International Commission for Protection against Environmental Mutagens and Carcinogens. ICPEMC Working Paper No. 15/7. Reproductive consequences of alcohol abuse: males and females compared and contrasted

The adverse effects of ethyl alcohol on the hypothalamic pituitary gonadal axes of men and women are discussed with particular attention being given to effects of alcohol upon reproduction. Data obtained from acute and chronic alcohol exposure studies are presented. The putative pathophysiologic mechanisms responsible for disturbed reproductive performances in alcohol abusing individuals are discussed where sufficient data are available.     

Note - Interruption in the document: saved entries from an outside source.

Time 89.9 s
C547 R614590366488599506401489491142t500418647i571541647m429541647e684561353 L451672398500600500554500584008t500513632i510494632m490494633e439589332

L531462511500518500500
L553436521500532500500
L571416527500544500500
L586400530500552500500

International Commission for Protection against Environmental Mutagens and Carcinogens. ICPEMC Working Paper 5/6. Perspectives in mutation epidemiology, 6. A 1983 view of sentinel phenotypes

A sentinel phenotype is a clinical disorder or syndrome that (1) occurs sporadically as a consequence of a single, highly penetrant mutant gene, (2) is a dominant or X-linked trait of considerable frequency and low fitness, and (3) is uniformly expressed and accurately diagnosable with minimal effort at or near birth. Although 1828 autosomal dominant traits are known in human beings, 36 can be considered as candidate sentinel phenotypes, along with 5 X-linked disorders. Based on surveys of malformations in infants and children, 16 additional traits are proposed beyond previous lists. In Hungary, the 24 syndromes or defects with reliable manifestations in newborn infants occur with a frequency of 2.5-3.3 per 10 000 live births. As markers of human mutations, sentinel phenotypes have the advantage of representing germinal mutations that result in significant health problems. There are severe disadvantages that have, to date, prevented the launching of a field demonstration of the value of these phenotypes in mutation epidemiology. Agreement on a list of phenotypes has been delayed by continued recognition of two or more distinct genetic diseases within what was once thought to be a single disorder. For the same reason, most of the candidate sentinel phenotypes have not been assigned unique codes in the International Classification of Diseases. Each of the disorders is so rare and has features that overlap with so many other syndromes that highly trained clinical dysmorphologist and pediatric ophthalmologists would have to be engaged in any study. The sentinel phenotype approach, like other strategies in mutation epidemiology, would encounter problems with linkage among files of data, privacy, and access to sufficiently large populations. In contrast with the approach using multiple protein variants (as in the study of blood from offspring of survivors of the atomic bombs in Hiroshima and Nagasaki), the sentinel phenotype approach would likely be much less expensive and would encounter far fewer false attributions of paternity, but also would require a much larger study population. The best option for the present, in our opinion, is to broaden and sustain critical discussion of the approach. Perhaps the goal should be to plan a field demonstration by involving appropriate clinicians, epidemiologists, and public health officials. A pilot effort underway in Hungary may well give insight to applying the approach in a significantly larger population.